Mulher: respeito e dignidade
Algumas datas festivas não me agradam pela mercantilização, pelos
presentes excessivos, diversão sem emoção e abraço sem afeto. Quem dá bola para
professor, mãe e pai quando há a praia, a balada, bastante bebida? Repito, para
não ser mal interpretada, que não é a maioria que age assim, mas cada vez mais
sentimos nos ares o aroma da grana fluindo: haja propaganda! Bem antes da
Páscoa, coelhos já pululam nas cidades e papais noéis apontam suas belas barbas
meses antes do Natal. Mal terminada a temporada de caça a compradores do Dia
das Mães, começará a do Dia dos Namorados. Sou contra? Sou muito a favor da
troca de carinho, gentileza, pequenas lembranças, de curtir o dia e as pessoas.
Sou da banda da vida, dos afetos, da alegria.

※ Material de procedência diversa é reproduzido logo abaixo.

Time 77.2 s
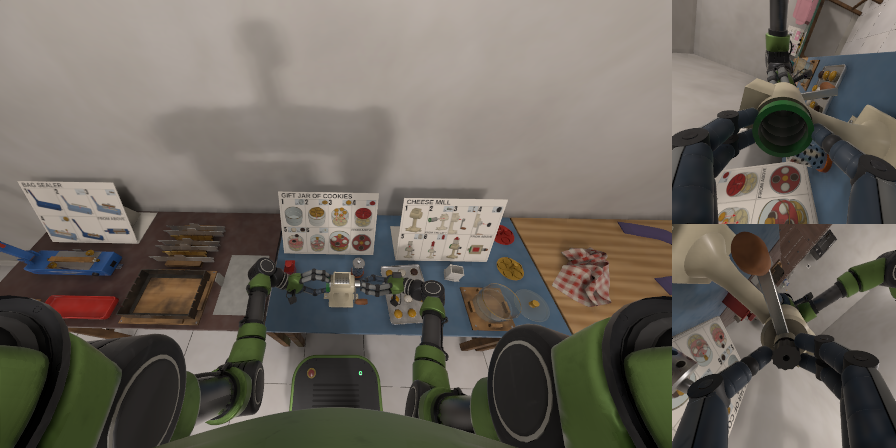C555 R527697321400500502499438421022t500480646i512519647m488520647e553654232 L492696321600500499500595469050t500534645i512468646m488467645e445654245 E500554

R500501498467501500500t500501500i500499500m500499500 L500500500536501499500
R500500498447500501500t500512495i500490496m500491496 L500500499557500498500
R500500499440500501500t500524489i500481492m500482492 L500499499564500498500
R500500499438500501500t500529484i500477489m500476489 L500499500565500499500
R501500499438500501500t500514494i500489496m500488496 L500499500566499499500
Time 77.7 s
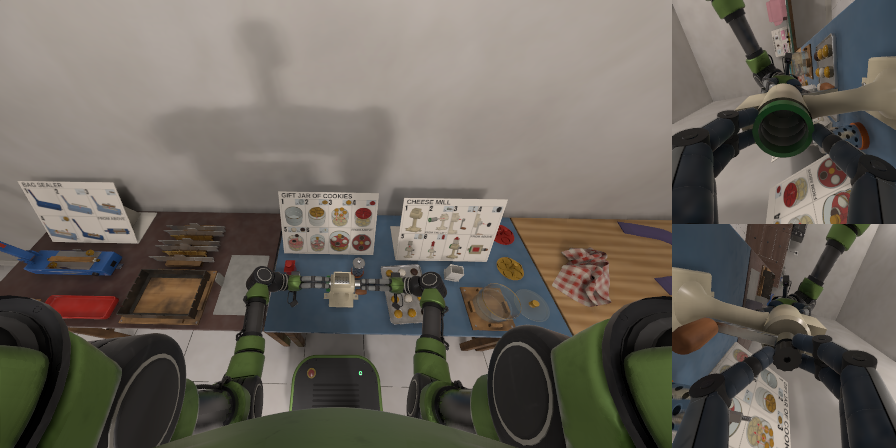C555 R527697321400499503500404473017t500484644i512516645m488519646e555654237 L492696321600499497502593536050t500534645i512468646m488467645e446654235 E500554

No Dia da Mulher celebra-se a dita liberdade? Nela eu não creio. O que
aconteceu com as mulheres nestas décadas foi saírem do jugo do pai, irmãos,
marido, até filhos, e começarem a se enxergar, sentir e agir como pessoas. Podem
estudar, morar sozinhas, casar com quem quiserem ou não casar, ter filho ou
não, dirigir empresas ou ônibus, pilotar aviões, fazer doutorados, brilhar nas
ciências ou finanças, enfim: somos gente. Há muito que fazer, um longo caminho
a percorrer. Altas executivas ainda são olhadas com desconfiança e às vezes
lidam com condições desfavoráveis, culpas atávicas, falta de estrutura da
sociedade para aliar profissão a vida pessoal, sobretudo a maternidade. Ainda há
quem ganhe menos que homem na mesma função. Ainda há quem tenha de “caprichar
dobrado”. Mas as coisas vão se resolvendo na medida em que nos fazemos
respeitar.
É aí que quero chegar: mais do que direitos e liberdade, falar em
dignidade e respeito. Minha querida Lygia Fagundes Telles, grande escritora
brasileira, já disse que muitas vezes aparecemos “feito pedaços de carne em
gancho de açougue antigo”. A mulher despida cada vez mais é objeto de
propagandas. Vender automóvel? Mulher de biquíni. Vender comida? Mulher de
biquíni. Vender qualquer produto? Mulher meio pelada. Mulher fazendo trejeitos
ditos sensuais, caras e bocas, exibindo plásticas nem sempre naturais. Já escrevi
que quanto mais falamos em natureza mais distantes dela estamos. Propagandas em
que mulheres fazem o marido passar por idiota: ele é preguiçoso demais, mas meu
intestino já não é. O inseticida funciona, meu marido dorme no sofá de boca
entreaberta...
Se a propaganda em geral nos usa desse jeito, raramente favorável, é de
pensar em que medida nós contribuímos para isso. O sonho de muitas meninas é
ser um dia a mulher-maçã, a mulher-melancia, a mulher-melão, ter aqueles
assustadores peitos falsos e imensos, aquele traseiro deformado, aquela
musculatura de levantador de peso. O ideal de algumas é estar no Big Brother com outros debaixo de um
sugestivo edredom. Os homens não nos respeitam, dizemos. É preciso fazer-se
tratar como parceira, não como gueixa desejosa de cartões de crédito polpudos
ou homéricas cantadas, muito menos acrobacias sexuais que pouco têm a ver com
sexo verdadeiro. Acrescento que andamos iludidas com uma avassaladora onda de
mitos sobre sexualidade, sensualidade, beleza, resultando em corpos e rostos
por vezes deformados, e almas aflitas. Somos bombardeadas por mentiras sobre
transas épicas e mil delírios, rapidinho aqui, depressa ali, vendo receitas
bizarras sobre segurar seu homem, a literatura dita pornô soft impressionando
milhões pelo mundo afora; por toda parte, muito mais ansiedade do que prazer.
Aqui e ali, meninas precocemente sexualizadas, maquiadas e requebrando
inseguras em incongruentes sapatos de salto... jogos de fundo sexual entre pré-adolescentes
em festinhas sem a presença de adultos... adolescentes praticamente coagidas a
experimentar intimidades que mal entendem... Nisso talvez valesse a pena
pensar, rever, quem sabe transformar, na data que nos é dedicada: expor menos
carne e cultivar mais sentimentos, pensamentos, valores. Mas talvez eu pareça
um fantasma ancestral falando um idioma estranho.